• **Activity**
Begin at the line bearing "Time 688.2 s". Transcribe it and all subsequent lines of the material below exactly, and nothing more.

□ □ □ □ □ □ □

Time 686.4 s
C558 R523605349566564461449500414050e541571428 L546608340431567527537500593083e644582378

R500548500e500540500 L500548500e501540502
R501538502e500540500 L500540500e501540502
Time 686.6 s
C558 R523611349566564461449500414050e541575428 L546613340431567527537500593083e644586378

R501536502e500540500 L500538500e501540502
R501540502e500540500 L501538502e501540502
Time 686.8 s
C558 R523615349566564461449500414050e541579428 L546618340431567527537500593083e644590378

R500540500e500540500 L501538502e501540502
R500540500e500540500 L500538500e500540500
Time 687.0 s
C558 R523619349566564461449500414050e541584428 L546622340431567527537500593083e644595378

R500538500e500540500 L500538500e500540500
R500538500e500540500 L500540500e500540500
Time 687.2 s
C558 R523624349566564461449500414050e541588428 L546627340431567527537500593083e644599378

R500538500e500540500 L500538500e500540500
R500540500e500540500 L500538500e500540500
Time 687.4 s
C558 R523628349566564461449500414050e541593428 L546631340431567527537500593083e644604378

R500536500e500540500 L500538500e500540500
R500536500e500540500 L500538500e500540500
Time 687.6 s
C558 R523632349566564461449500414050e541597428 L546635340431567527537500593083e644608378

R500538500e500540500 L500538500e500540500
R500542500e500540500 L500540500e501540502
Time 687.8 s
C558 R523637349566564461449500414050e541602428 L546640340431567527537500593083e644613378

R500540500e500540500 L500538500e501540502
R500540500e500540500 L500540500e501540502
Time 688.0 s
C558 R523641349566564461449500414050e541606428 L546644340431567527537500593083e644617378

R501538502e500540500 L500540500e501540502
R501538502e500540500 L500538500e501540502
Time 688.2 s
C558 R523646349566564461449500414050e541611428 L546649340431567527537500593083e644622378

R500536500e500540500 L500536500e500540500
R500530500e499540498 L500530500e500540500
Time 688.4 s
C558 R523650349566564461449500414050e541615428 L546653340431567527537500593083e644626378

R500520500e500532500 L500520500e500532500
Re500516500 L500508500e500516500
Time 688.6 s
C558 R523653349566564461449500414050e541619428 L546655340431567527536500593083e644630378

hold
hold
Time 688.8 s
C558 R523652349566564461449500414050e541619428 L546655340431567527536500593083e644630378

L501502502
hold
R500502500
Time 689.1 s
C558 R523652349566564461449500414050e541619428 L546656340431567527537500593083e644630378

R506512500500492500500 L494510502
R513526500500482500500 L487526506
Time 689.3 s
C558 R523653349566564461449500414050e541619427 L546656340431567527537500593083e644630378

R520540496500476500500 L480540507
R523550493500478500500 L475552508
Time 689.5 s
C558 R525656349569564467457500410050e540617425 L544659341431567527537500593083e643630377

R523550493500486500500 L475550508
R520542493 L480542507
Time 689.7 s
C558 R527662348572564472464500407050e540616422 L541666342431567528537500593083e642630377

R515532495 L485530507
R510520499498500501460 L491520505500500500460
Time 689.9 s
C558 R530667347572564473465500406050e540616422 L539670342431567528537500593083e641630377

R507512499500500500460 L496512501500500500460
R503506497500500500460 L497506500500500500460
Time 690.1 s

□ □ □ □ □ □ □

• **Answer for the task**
Time 688.2 s
C558 R523646349566564461449500414050e541611428 L546649340431567527537500593083e644622378

R500536500e500540500 L500536500e500540500
R500530500e499540498 L500530500e500540500
Time 688.4 s
C558 R523650349566564461449500414050e541615428 L546653340431567527537500593083e644626378

R500520500e500532500 L500520500e500532500
Re500516500 L500508500e500516500
Time 688.6 s
C558 R523653349566564461449500414050e541619428 L546655340431567527536500593083e644630378

hold
hold
Time 688.8 s
C558 R523652349566564461449500414050e541619428 L546655340431567527536500593083e644630378

L501502502
hold
R500502500
Time 689.1 s
C558 R523652349566564461449500414050e541619428 L546656340431567527537500593083e644630378

R506512500500492500500 L494510502
R513526500500482500500 L487526506
Time 689.3 s
C558 R523653349566564461449500414050e541619427 L546656340431567527537500593083e644630378

R520540496500476500500 L480540507
R523550493500478500500 L475552508
Time 689.5 s
C558 R525656349569564467457500410050e540617425 L544659341431567527537500593083e643630377

R523550493500486500500 L475550508
R520542493 L480542507
Time 689.7 s
C558 R527662348572564472464500407050e540616422 L541666342431567528537500593083e642630377

R515532495 L485530507
R510520499498500501460 L491520505500500500460
Time 689.9 s
C558 R530667347572564473465500406050e540616422 L539670342431567528537500593083e641630377

R507512499500500500460 L496512501500500500460
R503506497500500500460 L497506500500500500460
Time 690.1 s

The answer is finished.